A corporate boardroom. Photo via Pixabay

Change is easier for some than others. It’s true of California companies that have refused to add female directors to their boards, as required under Senate Bill 826, a 2018 law that requires all public companies headquartered in California to appoint women to their boards.

Although the KPMG Board Leadership Center found that 96% of all California public companies had at least one woman on their board by the end of 2019, a few holdouts have filed two lawsuits questioning the law’s constitutionality, citing “sex-based discrimination.”

These suits were initially thrown out but three 9th U.S. Circuit Court of Appeals judges acted to reinstate them in June. This decision is bad news for investors, including our state’s public pension funds.

According to research by McKinsey & Company, public companies in the top quartile for gender diversity were 25% more likely to outperform industry-median growth than bottom quartile companies. Credit Suisse Research Institute reports companies with women on their boards are more profitable, more productive and the workforce more engaged. A Morgan Stanley Capital International study found that over a five-year period, U.S. companies with three or more women directors reported earnings 45% higher per share than companies with no female directors.

For shareholders, these economic benefits have long led CalPERS, CalSTRS and other institutional investors to encourage public companies in which they invest to seek greater board diversity. In the fiscal year 2018-19, the pension funds contacted 85 California-headquartered companies that were part of the Russell 3000 to ask them to diversify their boards. During that year, approximately 67 women were appointed to boards. By the mid-2020, only five California companies that were contacted failed to appoint any women directors.

The embrace of board diversity is also happening nationally. In August, the Securities and Exchange Commission approved new Nasdaq listing rules that require a company listed on the exchange to have at least two diverse directors (at least one woman and one member of an underrepresented community) or the company will have to explain why it failed to do so. Companies will be required to disclose board diversity on an annual basis. The SEC also approved the implementation of a board recruiting service portal that will allow certain Nasdaq-listed companies to access a network of diverse candidates.

But more work needs to be done. 

Adopted in 2018, SB 826 requires every publicly traded company with principal executive offices in California to have at least one woman on its board by the close of 2019, and a minimum of two or three women directors, depending upon board size, by the end of 2021. Prior to the law’s effective date, women occupied only 16% of California-based corporate board seats in the Russell 3000. Today, women now occupy 28% of board seats.

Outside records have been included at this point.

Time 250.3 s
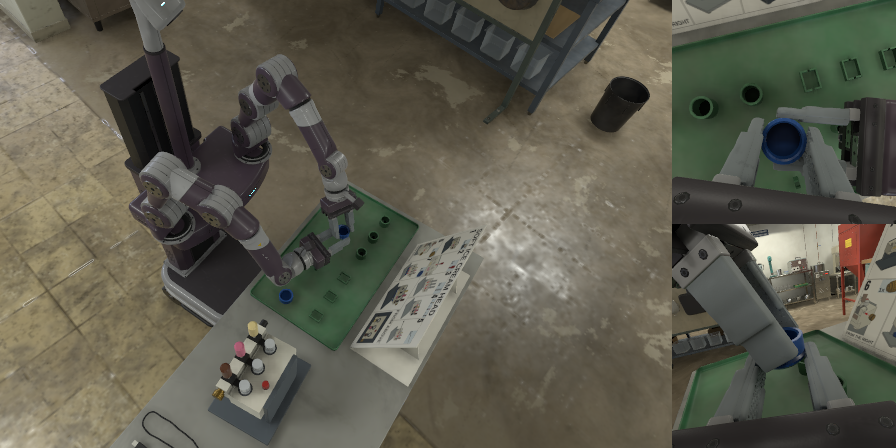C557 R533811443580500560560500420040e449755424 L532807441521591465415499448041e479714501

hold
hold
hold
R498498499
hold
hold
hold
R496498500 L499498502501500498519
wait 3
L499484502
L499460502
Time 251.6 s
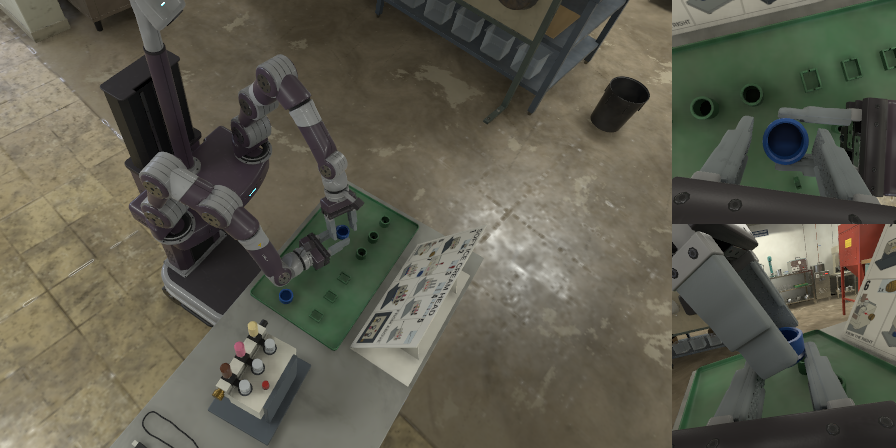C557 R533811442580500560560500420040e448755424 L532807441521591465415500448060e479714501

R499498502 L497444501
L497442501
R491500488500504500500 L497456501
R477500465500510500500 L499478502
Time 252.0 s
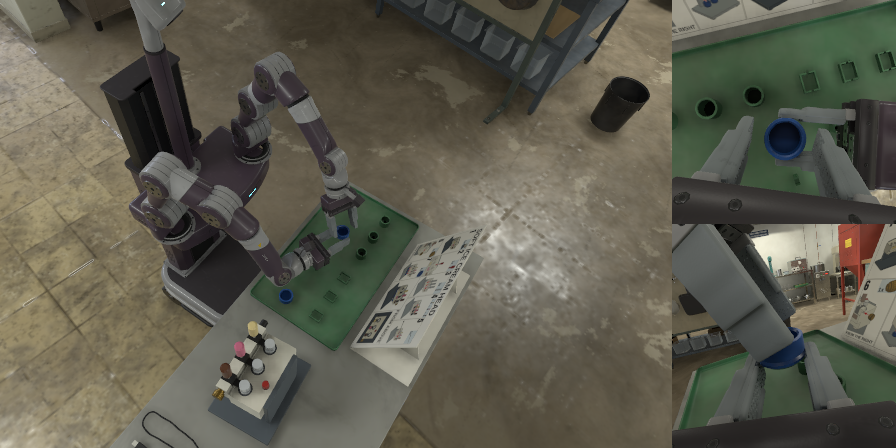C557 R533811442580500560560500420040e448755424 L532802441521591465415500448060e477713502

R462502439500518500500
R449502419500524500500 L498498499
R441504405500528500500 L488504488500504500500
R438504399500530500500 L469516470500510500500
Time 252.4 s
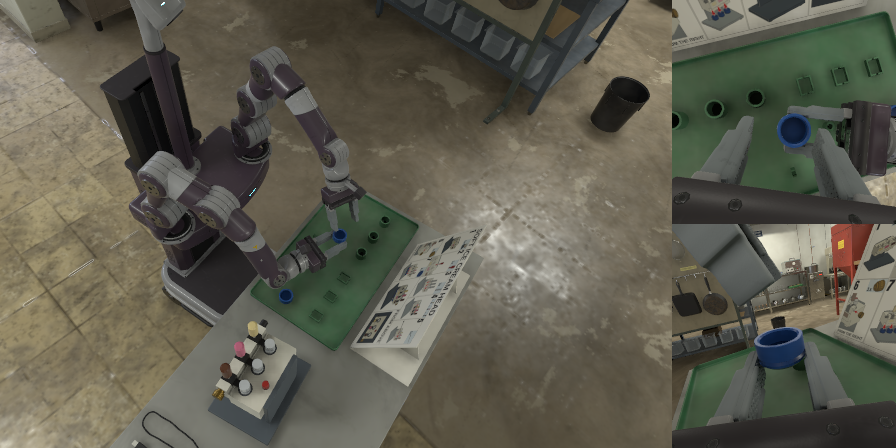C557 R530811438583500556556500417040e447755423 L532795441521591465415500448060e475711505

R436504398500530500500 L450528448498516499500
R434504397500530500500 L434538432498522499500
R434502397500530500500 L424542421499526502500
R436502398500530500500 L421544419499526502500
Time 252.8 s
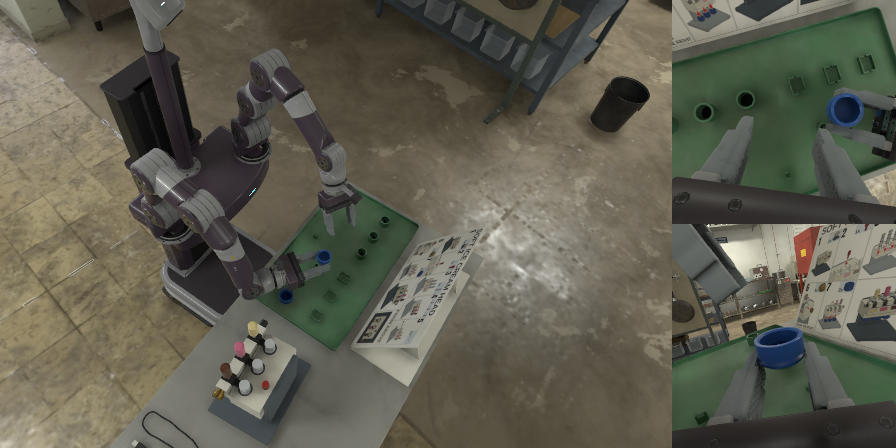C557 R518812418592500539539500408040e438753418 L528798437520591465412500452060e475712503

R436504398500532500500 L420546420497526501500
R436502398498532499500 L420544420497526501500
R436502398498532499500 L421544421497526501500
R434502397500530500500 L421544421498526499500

Progress has been made in addressing the deficit of women around the board table. However, nearly half of public companies subject to the law must act to add women to their boards by year end to comply — creating an opportunity for 563 women to fill these board seats. Adverse court rulings would not only have a chilling effect on California’s efforts but would also undermine the actions of other states that have introduced similar board diversity measures.

The federal lawsuit filed by an ultra-conservative activist group, Judicial Watch, is expected to be heard in district court in mid-October. A state lawsuit, filed by another conservative organization, Pacific Legal Foundation, is expected to be taken up in Los Angeles Superior Court. If successful, the lawsuits would allow the “good old boys club” to remain in place — regardless of the law’s clear economic benefits.

It’s not extreme for board members and CEOs to look outside their comfort zones and expand the boundaries of their networks to seek women candidates of all backgrounds and experience. Bottom line, California boasts hundreds of women leaders with successful business careers. They would bring value-added experience to corporate boards — if given the opportunity.

Betty T. Yee is the California State Controller. She wrote this for CalMatters, a public interest journalism venture committed to explaining how California’s Capitol works and why it matters.